NCT05427370 · Sunnybrook Health Sciences Centre
The Canadian CABG or PCI in Patients With Ischemic Cardiomyopathy Trial (STICH3C)
What this study is about
The Canadian CABG or PCI in Patients With Ischemic Cardiomyopathy (STICH3C) trial is a forward-looking, unblinded, international multi-center randomly assigned trial of 754 subjects enrolled in approximately 45 centers comparing revascularization by percutaneous coronary intervention (PCI) vs.

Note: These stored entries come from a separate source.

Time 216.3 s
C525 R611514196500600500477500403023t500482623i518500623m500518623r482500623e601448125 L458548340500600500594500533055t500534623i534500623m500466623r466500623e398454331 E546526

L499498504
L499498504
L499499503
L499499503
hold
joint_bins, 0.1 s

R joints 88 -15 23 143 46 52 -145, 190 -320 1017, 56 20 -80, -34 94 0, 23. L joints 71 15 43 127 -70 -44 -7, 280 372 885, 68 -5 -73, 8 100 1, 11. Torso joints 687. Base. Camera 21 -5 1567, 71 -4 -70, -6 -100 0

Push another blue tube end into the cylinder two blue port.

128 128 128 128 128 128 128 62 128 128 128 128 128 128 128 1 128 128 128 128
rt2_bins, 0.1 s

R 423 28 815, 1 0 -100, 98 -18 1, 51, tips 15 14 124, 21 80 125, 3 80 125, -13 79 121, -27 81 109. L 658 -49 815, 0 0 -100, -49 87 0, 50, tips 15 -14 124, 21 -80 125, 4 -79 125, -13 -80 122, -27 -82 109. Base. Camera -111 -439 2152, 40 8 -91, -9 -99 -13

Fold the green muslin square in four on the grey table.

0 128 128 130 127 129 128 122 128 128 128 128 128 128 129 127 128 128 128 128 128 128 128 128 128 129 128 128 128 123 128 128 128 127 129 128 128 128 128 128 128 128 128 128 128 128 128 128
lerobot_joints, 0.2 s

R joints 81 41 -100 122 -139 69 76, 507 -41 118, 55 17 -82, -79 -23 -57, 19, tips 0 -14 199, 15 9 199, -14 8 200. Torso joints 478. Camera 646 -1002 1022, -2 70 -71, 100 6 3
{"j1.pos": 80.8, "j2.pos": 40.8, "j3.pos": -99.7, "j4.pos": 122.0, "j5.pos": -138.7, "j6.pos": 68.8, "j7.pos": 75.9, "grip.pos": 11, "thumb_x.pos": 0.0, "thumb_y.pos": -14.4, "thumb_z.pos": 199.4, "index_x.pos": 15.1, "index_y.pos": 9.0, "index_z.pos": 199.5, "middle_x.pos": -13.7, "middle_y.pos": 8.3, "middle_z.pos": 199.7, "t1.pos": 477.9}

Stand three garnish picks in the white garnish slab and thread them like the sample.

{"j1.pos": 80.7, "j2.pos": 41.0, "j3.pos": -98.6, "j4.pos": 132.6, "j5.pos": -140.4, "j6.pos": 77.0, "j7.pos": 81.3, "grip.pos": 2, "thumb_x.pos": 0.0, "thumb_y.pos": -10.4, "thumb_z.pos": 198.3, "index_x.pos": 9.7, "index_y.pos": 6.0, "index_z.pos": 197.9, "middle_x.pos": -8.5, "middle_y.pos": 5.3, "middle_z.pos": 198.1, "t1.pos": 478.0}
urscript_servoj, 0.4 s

View original scientific description
The Canadian CABG or PCI in Patients With Ischemic Cardiomyopathy (STICH3C) trial is a prospective, unblinded, international multi-center randomized trial of 754 subjects enrolled in approximately 45 centers comparing revascularization by percutaneous coronary intervention (PCI) vs. coronary artery bypass grafting (CABG) in patients with multivessel/left main (LM) coronary artery disease (CAD) and reduced left ventricular ejection fraction (LVEF). The primary objective is to determine whether CABG compared to PCI is associated with a reduction in all-cause death, stroke, spontaneous myocardial infarction (MI), urgent repeat revascularization (RR), or heart failure (HF) readmission over a median follow-up of 5 years in patients with multivessel/LM CAD and ischemic left ventricular dysfunction (iLVSD). Eligible patients are considered by the local Heart Team appropriate and amenable for non-emergent revascularization by both modes of revascularization. The secondary objectives are to describe the early risks of both procedures, and a comprehensive set of patient-reported outcomes longitudinally.
Who can participate
This study lists these criteria on ClinicalTrials.gov. A study coordinator reviews eligibility during screening — this page does not determine whether you qualify.
Inclusion criteria
- Age \>18 years;
- LVEF ≤40% quantified by either echocardiography, SPECT ventriculography, or magnetic resonance within 2 months of randomization;
- Prognostically important multivessel CAD (triple vessel CAD or double vessel disease including the left anterior descending (LAD) or LM). Significant coronary stenosis is defined as ≥ 70% based on coronary angiography, and/or fractional flow reserve (FFR) ≤0.80 or instantaneous wave-free ratio (iFR) ≤0.89. For LM disease, significant coronary stenosis is defined as \>50% based on coronary angiography, intravascular ultrasound (IVUS) minimal luminal area (MLA) ≤6.0 mm2 (\<4.5 mm2 Asian descent), or equivalent optical coherence tomography (OCT) measurements;
- The institutional Heart Team agrees that guideline-directed medical therapy (GDMT) has been initiated for ≥1 month in prevalent and newly diagnosed cases. In patients hospitalized with newly diagnosed iLVSD (with or without acute coronary syndrome (ACS)) requiring revascularization before discharge, GDMT needs to be initiated, when possible in-hospital before randomization, with the expectation that it will be titrated to maximally tolerated doses after revascularization;
- Signed informed consent.
Exclusion criteria
- Decompensated HF requiring inotropic/adrenergic support, invasive or non-invasive ventilation or intra-aortic balloon pump/ventricular assist device therapy less than 48 hours prior to randomization;
- Recent (\<4 weeks) ST-elevation MI;
- Concomitant severe valvular disease or other condition such as left ventricular aneurysm requiring surgical repair or replacement;
- Planned major concomitant surgical procedures (LAAO and AF ablation surgical procedures permitted);
- Prior PCI within the past 12 months (to reduce restenosis events from prior PCIs contributing to the primary outcome);
- Prior cardiac surgery;
- Prohibitive bleeding risk mandating avoidance of dual antiplatelet therapy;
- Circumstances likely to lead to poor treatment adherence;
- Severe end-organ dysfunction (such as dialysis, liver failure, respiratory failure, cancer) that reduces life expectancy to less than 5 years;
- Current pregnancy;
- Patient not amenable to both CABG or PCI according to the Heart Team;
- Takotsubo/Takotsubo Cardiomyopathy/Broken Heart Syndrome.
Where
- Los Angeles, California
- New Haven, Connecticut
- Louisville, Kentucky
- Baltimore, Maryland
- Rochester, Minnesota
- Cleveland, Ohio
Frequently asked questions
What is a clinical trial?
A clinical trial is a research study that tests new medical treatments, drugs, devices, or procedures to determine their safety and effectiveness. Trials are carefully designed and monitored to protect participants while advancing medical knowledge.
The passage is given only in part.